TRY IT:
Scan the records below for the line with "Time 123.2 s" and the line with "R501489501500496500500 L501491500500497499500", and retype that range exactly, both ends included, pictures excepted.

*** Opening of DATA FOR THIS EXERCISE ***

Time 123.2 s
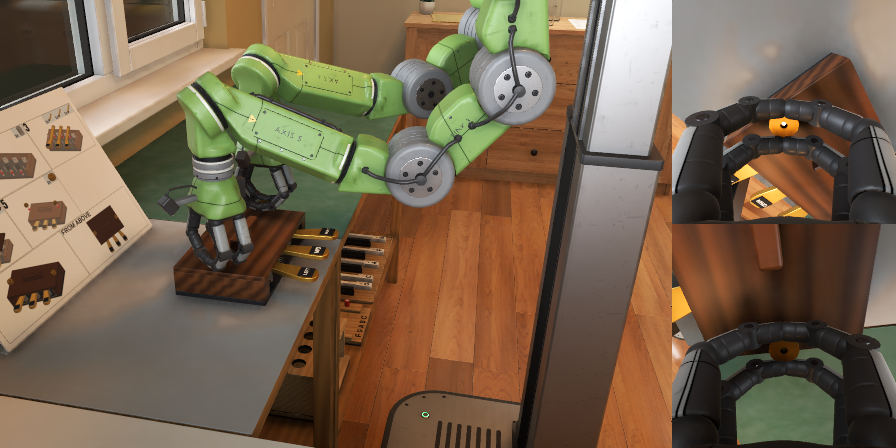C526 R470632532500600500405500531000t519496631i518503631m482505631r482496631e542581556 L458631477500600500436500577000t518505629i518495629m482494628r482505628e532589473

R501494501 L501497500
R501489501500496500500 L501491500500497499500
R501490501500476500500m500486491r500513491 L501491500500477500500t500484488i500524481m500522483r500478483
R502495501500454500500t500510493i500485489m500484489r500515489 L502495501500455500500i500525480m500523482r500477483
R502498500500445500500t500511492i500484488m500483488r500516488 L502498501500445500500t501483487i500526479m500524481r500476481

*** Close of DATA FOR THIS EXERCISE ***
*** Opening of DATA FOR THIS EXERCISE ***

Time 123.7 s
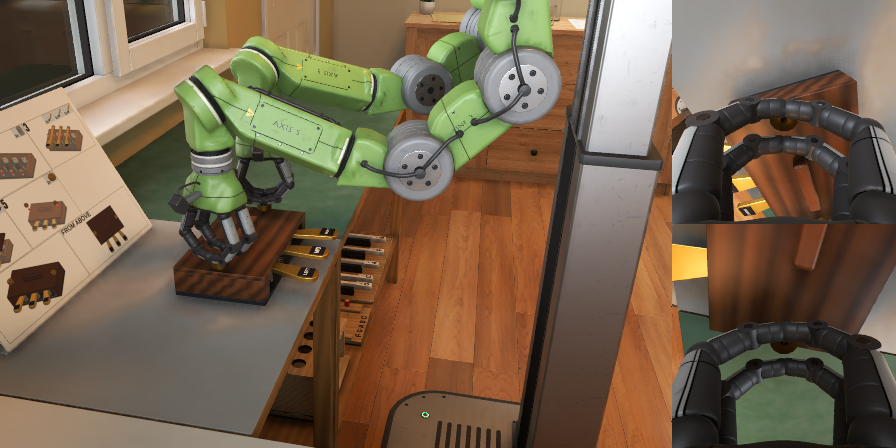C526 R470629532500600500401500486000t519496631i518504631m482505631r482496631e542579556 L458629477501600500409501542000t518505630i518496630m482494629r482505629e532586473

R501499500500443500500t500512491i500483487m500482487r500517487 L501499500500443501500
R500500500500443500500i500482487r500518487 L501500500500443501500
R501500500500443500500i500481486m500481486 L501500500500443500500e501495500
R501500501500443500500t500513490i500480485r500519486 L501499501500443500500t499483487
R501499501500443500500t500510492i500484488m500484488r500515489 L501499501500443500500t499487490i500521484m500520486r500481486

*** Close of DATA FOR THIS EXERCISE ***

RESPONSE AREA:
Time 123.2 s
C526 R470632532500600500405500531000t519496631i518503631m482505631r482496631e542581556 L458631477500600500436500577000t518505629i518495629m482494628r482505628e532589473

R501494501 L501497500
R501489501500496500500 L501491500500497499500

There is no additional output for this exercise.